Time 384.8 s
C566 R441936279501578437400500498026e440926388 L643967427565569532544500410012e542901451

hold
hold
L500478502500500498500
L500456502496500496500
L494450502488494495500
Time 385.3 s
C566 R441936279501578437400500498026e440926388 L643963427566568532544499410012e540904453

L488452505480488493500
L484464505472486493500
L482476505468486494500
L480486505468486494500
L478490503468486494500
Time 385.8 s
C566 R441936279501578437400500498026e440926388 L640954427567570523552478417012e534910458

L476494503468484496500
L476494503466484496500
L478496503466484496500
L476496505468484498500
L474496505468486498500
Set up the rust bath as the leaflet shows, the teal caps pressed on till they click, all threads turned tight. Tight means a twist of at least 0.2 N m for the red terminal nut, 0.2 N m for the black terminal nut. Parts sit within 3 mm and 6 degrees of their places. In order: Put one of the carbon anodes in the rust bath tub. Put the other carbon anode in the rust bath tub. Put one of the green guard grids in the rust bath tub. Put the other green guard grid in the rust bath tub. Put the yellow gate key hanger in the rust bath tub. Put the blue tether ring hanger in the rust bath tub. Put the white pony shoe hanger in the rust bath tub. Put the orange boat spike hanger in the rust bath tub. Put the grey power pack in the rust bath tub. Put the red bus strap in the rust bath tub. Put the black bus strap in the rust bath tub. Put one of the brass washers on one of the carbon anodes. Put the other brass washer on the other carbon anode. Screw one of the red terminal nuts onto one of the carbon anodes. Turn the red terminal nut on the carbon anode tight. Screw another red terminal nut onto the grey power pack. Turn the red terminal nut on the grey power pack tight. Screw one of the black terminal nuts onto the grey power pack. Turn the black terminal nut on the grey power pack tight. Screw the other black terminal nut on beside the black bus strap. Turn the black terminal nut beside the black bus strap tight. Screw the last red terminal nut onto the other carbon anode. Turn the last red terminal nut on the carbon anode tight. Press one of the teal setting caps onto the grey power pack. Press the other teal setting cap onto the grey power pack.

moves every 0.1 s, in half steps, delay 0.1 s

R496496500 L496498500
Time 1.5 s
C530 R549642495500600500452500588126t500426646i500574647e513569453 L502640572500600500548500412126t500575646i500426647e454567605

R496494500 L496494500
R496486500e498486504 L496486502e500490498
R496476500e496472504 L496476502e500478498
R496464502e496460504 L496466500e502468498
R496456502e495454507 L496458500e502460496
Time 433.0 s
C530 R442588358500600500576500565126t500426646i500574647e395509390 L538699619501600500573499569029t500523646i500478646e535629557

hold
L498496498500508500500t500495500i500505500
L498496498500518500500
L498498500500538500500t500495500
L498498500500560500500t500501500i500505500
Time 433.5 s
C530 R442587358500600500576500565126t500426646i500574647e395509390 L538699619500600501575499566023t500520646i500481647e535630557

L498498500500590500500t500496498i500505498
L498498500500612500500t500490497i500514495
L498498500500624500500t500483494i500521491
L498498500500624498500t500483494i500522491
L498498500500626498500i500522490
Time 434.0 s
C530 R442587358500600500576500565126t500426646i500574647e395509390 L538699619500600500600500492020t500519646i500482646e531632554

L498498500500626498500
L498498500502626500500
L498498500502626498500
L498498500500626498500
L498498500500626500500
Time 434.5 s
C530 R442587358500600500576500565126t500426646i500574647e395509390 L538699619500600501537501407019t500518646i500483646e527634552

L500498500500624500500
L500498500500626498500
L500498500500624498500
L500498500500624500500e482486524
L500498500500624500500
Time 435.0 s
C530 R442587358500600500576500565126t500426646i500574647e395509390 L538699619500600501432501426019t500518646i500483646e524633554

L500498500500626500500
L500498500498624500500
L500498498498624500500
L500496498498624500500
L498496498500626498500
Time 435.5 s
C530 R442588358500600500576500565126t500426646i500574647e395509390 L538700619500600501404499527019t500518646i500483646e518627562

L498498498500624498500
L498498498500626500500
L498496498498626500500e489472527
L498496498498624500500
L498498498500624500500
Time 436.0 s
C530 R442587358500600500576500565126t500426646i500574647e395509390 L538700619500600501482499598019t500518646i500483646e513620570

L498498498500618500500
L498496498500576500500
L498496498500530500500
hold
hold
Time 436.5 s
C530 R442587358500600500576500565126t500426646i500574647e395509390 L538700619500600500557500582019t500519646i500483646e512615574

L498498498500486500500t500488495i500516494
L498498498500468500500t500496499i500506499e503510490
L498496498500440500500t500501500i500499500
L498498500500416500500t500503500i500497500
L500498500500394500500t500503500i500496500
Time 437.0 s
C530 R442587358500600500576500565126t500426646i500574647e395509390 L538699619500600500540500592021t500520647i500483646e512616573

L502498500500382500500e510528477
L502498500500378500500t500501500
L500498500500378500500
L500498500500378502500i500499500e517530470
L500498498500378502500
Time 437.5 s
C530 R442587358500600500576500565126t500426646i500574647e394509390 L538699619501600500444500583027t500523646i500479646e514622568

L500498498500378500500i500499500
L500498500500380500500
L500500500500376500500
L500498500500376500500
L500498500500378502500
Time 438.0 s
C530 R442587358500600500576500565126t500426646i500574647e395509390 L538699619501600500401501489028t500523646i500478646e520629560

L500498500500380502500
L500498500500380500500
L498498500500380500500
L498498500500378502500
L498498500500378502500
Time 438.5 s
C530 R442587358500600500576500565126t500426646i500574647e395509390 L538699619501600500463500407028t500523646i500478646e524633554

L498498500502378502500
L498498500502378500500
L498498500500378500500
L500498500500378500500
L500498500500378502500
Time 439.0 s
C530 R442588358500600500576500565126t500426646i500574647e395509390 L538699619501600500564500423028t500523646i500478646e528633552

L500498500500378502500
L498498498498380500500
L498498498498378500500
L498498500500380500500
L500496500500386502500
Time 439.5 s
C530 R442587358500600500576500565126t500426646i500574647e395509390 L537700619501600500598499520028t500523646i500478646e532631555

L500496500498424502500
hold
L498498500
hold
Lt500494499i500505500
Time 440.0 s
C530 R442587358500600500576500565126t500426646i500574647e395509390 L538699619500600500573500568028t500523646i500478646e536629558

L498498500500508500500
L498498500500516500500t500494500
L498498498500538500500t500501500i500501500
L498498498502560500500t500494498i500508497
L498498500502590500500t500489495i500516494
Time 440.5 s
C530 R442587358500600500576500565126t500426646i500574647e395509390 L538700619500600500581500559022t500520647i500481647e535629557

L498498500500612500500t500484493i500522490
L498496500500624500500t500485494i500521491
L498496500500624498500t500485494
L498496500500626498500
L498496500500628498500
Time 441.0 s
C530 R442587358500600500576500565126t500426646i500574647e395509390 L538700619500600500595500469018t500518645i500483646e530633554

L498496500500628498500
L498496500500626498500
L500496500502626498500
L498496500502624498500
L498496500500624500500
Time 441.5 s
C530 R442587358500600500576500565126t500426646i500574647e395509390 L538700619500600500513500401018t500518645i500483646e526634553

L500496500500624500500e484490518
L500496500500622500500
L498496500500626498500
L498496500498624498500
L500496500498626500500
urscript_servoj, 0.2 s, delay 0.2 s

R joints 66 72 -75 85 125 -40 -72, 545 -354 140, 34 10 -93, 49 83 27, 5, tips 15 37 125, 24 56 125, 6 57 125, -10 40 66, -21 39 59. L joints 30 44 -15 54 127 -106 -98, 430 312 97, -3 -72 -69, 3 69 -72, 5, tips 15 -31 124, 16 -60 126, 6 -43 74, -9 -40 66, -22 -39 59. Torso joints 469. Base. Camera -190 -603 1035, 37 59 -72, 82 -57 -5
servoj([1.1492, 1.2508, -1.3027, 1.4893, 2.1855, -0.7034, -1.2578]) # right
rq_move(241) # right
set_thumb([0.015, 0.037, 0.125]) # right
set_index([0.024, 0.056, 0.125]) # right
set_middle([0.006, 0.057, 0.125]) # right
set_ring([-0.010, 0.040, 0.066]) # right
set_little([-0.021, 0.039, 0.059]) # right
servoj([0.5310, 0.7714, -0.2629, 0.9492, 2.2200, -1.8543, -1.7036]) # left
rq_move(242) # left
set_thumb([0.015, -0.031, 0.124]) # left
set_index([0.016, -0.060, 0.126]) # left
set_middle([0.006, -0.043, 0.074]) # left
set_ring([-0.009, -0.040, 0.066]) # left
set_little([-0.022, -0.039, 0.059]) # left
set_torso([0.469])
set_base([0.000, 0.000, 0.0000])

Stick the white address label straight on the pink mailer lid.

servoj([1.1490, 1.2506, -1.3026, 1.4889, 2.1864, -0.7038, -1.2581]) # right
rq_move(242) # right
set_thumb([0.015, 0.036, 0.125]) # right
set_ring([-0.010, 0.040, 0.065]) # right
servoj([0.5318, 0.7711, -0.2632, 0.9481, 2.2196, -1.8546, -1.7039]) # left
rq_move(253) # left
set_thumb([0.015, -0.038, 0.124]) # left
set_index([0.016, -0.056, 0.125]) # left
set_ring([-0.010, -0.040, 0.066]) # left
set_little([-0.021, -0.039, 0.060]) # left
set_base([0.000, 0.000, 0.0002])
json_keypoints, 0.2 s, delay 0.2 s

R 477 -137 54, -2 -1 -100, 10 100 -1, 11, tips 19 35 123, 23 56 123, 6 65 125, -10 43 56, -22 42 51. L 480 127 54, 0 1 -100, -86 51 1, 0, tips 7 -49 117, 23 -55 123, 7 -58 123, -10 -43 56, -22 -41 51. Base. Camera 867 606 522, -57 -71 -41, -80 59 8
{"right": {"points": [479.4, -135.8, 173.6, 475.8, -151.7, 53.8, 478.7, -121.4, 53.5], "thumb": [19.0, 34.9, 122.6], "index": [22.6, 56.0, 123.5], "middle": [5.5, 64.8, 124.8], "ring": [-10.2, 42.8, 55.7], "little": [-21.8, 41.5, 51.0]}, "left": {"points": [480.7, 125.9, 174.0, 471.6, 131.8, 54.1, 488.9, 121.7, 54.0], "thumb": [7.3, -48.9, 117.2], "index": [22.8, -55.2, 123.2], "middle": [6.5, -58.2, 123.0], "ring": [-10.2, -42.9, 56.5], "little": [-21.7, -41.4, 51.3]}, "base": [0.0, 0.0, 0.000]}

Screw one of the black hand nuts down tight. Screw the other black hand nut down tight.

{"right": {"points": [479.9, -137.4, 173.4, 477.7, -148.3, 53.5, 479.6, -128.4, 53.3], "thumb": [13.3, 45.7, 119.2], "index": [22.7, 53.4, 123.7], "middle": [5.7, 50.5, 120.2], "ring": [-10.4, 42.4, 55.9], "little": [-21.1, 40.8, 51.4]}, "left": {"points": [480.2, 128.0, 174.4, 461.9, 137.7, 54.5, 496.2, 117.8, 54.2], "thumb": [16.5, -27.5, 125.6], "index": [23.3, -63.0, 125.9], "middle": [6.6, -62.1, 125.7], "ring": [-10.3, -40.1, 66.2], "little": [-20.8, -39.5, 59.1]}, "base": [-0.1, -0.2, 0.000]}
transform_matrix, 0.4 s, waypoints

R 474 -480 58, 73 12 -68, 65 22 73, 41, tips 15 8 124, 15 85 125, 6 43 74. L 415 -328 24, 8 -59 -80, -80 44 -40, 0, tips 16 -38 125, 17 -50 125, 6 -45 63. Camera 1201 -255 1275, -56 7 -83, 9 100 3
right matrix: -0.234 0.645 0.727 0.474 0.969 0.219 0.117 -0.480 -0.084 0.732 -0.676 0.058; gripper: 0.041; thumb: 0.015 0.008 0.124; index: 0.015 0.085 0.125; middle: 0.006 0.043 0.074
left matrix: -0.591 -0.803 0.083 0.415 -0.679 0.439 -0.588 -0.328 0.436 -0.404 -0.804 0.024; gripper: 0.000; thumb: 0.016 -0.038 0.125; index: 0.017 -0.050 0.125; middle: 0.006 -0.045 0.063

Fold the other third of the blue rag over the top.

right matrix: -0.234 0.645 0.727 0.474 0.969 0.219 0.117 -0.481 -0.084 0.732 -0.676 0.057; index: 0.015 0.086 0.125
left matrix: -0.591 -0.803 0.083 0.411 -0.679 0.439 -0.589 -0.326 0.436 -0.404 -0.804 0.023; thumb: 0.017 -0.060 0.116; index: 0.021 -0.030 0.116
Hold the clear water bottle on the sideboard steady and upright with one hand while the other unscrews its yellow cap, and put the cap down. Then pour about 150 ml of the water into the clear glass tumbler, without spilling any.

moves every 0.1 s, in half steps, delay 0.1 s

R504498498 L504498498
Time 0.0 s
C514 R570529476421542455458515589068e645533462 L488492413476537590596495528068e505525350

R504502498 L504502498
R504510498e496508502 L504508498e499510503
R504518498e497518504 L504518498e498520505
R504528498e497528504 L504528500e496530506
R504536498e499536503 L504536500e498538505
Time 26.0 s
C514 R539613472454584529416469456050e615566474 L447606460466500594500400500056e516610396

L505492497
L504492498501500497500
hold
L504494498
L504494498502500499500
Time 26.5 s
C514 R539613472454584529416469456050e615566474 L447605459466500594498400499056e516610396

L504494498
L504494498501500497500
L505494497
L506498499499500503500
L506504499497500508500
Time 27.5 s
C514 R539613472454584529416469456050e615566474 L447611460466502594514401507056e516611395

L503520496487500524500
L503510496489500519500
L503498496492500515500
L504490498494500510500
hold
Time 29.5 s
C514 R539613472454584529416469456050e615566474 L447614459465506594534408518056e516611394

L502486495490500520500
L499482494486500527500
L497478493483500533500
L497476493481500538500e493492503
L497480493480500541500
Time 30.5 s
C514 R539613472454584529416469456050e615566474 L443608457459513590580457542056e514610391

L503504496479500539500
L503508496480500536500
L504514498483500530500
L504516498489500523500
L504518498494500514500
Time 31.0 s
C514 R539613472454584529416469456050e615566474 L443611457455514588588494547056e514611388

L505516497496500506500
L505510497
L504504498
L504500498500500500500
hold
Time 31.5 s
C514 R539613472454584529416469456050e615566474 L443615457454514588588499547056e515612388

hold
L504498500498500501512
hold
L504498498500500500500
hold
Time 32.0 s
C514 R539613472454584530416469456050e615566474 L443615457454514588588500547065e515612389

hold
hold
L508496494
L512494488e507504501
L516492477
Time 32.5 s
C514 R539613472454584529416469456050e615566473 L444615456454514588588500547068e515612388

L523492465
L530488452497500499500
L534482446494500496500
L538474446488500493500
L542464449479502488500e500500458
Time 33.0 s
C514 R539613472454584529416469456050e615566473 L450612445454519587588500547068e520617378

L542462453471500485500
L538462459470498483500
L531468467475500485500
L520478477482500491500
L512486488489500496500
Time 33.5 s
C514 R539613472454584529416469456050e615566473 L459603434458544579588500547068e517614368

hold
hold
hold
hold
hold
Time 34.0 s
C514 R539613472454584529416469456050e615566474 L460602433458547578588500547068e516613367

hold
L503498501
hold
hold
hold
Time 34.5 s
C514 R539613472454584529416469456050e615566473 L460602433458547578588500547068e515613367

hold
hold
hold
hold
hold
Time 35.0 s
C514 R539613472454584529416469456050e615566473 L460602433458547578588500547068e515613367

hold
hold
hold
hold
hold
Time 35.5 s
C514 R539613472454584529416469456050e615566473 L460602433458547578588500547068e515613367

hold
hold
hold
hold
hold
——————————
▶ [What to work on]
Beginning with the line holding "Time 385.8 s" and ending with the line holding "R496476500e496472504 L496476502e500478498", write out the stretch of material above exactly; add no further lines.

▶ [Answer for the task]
Time 385.8 s
C566 R441936279501578437400500498026e440926388 L640954427567570523552478417012e534910458

L476494503468484496500
L476494503466484496500
L478496503466484496500
L476496505468484498500
L474496505468486498500
Set up the rust bath as the leaflet shows, the teal caps pressed on till they click, all threads turned tight. Tight means a twist of at least 0.2 N m for the red terminal nut, 0.2 N m for the black terminal nut. Parts sit within 3 mm and 6 degrees of their places. In order: Put one of the carbon anodes in the rust bath tub. Put the other carbon anode in the rust bath tub. Put one of the green guard grids in the rust bath tub. Put the other green guard grid in the rust bath tub. Put the yellow gate key hanger in the rust bath tub. Put the blue tether ring hanger in the rust bath tub. Put the white pony shoe hanger in the rust bath tub. Put the orange boat spike hanger in the rust bath tub. Put the grey power pack in the rust bath tub. Put the red bus strap in the rust bath tub. Put the black bus strap in the rust bath tub. Put one of the brass washers on one of the carbon anodes. Put the other brass washer on the other carbon anode. Screw one of the red terminal nuts onto one of the carbon anodes. Turn the red terminal nut on the carbon anode tight. Screw another red terminal nut onto the grey power pack. Turn the red terminal nut on the grey power pack tight. Screw one of the black terminal nuts onto the grey power pack. Turn the black terminal nut on the grey power pack tight. Screw the other black terminal nut on beside the black bus strap. Turn the black terminal nut beside the black bus strap tight. Screw the last red terminal nut onto the other carbon anode. Turn the last red terminal nut on the carbon anode tight. Press one of the teal setting caps onto the grey power pack. Press the other teal setting cap onto the grey power pack.

moves every 0.1 s, in half steps, delay 0.1 s

R496496500 L496498500
Time 1.5 s
C530 R549642495500600500452500588126t500426646i500574647e513569453 L502640572500600500548500412126t500575646i500426647e454567605

R496494500 L496494500
R496486500e498486504 L496486502e500490498
R496476500e496472504 L496476502e500478498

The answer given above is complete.